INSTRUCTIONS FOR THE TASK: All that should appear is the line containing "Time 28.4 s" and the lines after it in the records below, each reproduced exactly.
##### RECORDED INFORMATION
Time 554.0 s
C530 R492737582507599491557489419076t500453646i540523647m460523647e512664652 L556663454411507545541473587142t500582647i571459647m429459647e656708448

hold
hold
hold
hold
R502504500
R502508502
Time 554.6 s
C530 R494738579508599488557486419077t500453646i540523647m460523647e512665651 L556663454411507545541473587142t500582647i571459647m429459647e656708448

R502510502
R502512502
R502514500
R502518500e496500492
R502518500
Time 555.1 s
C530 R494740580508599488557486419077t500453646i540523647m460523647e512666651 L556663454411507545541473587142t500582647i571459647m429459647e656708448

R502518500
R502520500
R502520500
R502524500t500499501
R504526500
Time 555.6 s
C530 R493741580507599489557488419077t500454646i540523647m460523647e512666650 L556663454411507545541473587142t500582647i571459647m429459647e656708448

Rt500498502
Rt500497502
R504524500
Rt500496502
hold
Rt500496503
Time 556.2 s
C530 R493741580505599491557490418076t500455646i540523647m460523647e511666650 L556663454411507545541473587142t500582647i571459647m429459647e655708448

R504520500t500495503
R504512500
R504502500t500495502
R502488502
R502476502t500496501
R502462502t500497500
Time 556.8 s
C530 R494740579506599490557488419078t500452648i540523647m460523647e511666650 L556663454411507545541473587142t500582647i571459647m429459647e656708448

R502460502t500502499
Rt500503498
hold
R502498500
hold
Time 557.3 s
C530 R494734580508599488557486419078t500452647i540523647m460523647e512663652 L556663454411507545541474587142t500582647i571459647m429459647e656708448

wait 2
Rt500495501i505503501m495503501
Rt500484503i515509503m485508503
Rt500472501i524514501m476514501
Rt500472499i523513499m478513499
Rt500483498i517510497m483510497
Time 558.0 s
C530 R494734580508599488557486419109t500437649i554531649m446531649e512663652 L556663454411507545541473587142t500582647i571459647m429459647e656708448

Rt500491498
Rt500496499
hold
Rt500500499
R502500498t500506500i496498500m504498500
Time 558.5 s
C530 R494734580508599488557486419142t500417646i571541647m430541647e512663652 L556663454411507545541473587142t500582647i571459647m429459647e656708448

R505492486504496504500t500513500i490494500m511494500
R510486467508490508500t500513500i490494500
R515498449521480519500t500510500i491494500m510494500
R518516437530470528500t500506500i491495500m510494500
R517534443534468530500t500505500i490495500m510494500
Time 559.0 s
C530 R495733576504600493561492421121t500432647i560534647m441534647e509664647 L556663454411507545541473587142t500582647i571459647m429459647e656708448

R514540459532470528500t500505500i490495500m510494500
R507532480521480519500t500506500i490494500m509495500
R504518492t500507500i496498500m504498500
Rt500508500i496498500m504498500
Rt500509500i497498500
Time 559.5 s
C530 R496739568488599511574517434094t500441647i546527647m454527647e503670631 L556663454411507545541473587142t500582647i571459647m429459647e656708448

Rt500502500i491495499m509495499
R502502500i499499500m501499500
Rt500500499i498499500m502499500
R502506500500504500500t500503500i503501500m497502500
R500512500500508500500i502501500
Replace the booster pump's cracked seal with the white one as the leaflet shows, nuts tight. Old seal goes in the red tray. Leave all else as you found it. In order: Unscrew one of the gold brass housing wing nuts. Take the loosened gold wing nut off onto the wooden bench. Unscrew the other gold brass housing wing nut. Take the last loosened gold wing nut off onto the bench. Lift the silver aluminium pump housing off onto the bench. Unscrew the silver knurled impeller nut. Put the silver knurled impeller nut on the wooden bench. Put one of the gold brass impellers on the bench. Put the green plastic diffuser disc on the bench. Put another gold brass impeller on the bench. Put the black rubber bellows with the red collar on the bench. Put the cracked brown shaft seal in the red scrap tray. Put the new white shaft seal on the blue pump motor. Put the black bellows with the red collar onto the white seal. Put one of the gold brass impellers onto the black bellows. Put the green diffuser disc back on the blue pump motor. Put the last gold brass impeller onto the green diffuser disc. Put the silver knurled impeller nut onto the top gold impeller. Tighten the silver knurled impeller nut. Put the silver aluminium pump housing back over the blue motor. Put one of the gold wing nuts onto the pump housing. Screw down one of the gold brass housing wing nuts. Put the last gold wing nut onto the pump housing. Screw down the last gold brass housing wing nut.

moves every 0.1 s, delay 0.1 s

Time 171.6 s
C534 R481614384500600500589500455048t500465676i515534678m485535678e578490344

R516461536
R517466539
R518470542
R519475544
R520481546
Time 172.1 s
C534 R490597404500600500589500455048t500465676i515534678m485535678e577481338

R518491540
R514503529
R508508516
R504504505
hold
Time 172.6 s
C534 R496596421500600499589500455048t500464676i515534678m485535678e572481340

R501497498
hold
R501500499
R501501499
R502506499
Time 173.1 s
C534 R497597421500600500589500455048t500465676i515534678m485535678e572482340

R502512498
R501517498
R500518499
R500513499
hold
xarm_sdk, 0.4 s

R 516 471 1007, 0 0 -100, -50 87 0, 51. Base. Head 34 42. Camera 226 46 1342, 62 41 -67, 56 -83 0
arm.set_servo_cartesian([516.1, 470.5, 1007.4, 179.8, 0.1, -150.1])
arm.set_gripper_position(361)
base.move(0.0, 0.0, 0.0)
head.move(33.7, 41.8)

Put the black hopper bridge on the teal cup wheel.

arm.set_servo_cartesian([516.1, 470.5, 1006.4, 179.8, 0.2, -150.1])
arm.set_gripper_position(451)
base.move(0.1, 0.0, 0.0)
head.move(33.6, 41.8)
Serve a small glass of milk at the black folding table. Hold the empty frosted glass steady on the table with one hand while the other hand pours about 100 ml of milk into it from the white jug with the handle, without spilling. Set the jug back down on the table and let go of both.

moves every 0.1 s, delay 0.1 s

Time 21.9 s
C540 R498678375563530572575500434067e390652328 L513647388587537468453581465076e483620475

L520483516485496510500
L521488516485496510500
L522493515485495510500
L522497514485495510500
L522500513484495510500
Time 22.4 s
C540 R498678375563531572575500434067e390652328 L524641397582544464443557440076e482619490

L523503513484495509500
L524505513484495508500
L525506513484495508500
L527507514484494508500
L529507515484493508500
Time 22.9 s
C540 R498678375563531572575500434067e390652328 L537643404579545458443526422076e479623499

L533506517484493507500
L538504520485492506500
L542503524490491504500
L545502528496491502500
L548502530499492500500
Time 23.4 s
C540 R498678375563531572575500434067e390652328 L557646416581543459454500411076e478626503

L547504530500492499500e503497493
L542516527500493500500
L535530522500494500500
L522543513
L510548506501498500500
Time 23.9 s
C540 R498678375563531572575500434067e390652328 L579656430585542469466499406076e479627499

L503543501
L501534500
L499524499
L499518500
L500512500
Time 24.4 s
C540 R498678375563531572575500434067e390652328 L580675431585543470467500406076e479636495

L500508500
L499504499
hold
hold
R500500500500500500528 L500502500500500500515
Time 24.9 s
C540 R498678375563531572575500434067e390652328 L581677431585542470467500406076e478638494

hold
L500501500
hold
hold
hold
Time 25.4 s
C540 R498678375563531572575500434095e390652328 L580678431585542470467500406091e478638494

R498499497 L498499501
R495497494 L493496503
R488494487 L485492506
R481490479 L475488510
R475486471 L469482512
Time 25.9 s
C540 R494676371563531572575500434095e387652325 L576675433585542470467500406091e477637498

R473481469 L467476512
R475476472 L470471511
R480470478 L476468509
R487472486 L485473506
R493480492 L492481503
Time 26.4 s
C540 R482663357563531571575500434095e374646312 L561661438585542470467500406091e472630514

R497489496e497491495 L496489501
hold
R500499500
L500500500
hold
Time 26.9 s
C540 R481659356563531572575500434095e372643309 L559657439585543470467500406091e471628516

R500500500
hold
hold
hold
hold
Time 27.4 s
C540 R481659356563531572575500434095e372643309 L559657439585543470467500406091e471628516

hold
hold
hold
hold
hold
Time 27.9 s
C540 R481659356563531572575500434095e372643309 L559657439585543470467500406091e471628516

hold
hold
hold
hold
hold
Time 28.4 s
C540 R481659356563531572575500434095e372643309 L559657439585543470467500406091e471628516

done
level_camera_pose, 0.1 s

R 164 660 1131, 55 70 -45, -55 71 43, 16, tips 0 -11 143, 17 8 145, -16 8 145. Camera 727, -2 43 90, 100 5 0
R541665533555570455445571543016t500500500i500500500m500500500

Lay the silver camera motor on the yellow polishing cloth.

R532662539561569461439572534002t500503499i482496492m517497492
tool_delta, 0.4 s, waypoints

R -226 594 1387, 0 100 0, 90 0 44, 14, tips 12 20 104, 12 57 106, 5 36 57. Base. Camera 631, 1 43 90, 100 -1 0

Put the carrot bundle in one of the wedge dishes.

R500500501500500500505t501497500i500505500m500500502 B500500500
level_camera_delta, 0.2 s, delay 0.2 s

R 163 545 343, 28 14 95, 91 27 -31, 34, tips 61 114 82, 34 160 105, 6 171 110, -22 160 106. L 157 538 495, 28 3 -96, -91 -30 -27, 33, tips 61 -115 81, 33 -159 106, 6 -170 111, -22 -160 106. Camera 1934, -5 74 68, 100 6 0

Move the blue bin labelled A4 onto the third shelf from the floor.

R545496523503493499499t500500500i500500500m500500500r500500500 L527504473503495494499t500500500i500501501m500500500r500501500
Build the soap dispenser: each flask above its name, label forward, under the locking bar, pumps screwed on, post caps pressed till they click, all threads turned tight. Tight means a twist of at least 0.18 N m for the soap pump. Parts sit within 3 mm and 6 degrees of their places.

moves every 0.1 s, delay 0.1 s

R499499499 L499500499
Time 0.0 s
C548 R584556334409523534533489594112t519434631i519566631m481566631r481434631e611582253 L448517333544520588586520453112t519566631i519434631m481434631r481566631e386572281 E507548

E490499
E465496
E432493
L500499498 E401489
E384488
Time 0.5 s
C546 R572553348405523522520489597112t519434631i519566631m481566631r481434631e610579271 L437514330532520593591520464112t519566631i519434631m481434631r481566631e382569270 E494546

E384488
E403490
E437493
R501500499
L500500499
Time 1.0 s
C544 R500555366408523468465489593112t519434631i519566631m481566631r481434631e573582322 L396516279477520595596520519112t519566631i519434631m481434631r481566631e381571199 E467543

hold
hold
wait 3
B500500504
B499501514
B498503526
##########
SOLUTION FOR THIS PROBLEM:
Time 28.4 s
C540 R481659356563531572575500434095e372643309 L559657439585543470467500406091e471628516

done
level_camera_pose, 0.1 s

R 164 660 1131, 55 70 -45, -55 71 43, 16, tips 0 -11 143, 17 8 145, -16 8 145. Camera 727, -2 43 90, 100 5 0
R541665533555570455445571543016t500500500i500500500m500500500

Lay the silver camera motor on the yellow polishing cloth.

R532662539561569461439572534002t500503499i482496492m517497492
tool_delta, 0.4 s, waypoints

R -226 594 1387, 0 100 0, 90 0 44, 14, tips 12 20 104, 12 57 106, 5 36 57. Base. Camera 631, 1 43 90, 100 -1 0

Put the carrot bundle in one of the wedge dishes.

R500500501500500500505t501497500i500505500m500500502 B500500500
level_camera_delta, 0.2 s, delay 0.2 s

R 163 545 343, 28 14 95, 91 27 -31, 34, tips 61 114 82, 34 160 105, 6 171 110, -22 160 106. L 157 538 495, 28 3 -96, -91 -30 -27, 33, tips 61 -115 81, 33 -159 106, 6 -170 111, -22 -160 106. Camera 1934, -5 74 68, 100 6 0

Move the blue bin labelled A4 onto the third shelf from the floor.

R545496523503493499499t500500500i500500500m500500500r500500500 L527504473503495494499t500500500i500501501m500500500r500501500
Build the soap dispenser: each flask above its name, label forward, under the locking bar, pumps screwed on, post caps pressed till they click, all threads turned tight. Tight means a twist of at least 0.18 N m for the soap pump. Parts sit within 3 mm and 6 degrees of their places.

moves every 0.1 s, delay 0.1 s

R499499499 L499500499
Time 0.0 s
C548 R584556334409523534533489594112t519434631i519566631m481566631r481434631e611582253 L448517333544520588586520453112t519566631i519434631m481434631r481566631e386572281 E507548

E490499
E465496
E432493
L500499498 E401489
E384488
Time 0.5 s
C546 R572553348405523522520489597112t519434631i519566631m481566631r481434631e610579271 L437514330532520593591520464112t519566631i519434631m481434631r481566631e382569270 E494546

E384488
E403490
E437493
R501500499
L500500499
Time 1.0 s
C544 R500555366408523468465489593112t519434631i519566631m481566631r481434631e573582322 L396516279477520595596520519112t519566631i519434631m481434631r481566631e381571199 E467543

hold
hold
wait 3
B500500504
B499501514
B498503526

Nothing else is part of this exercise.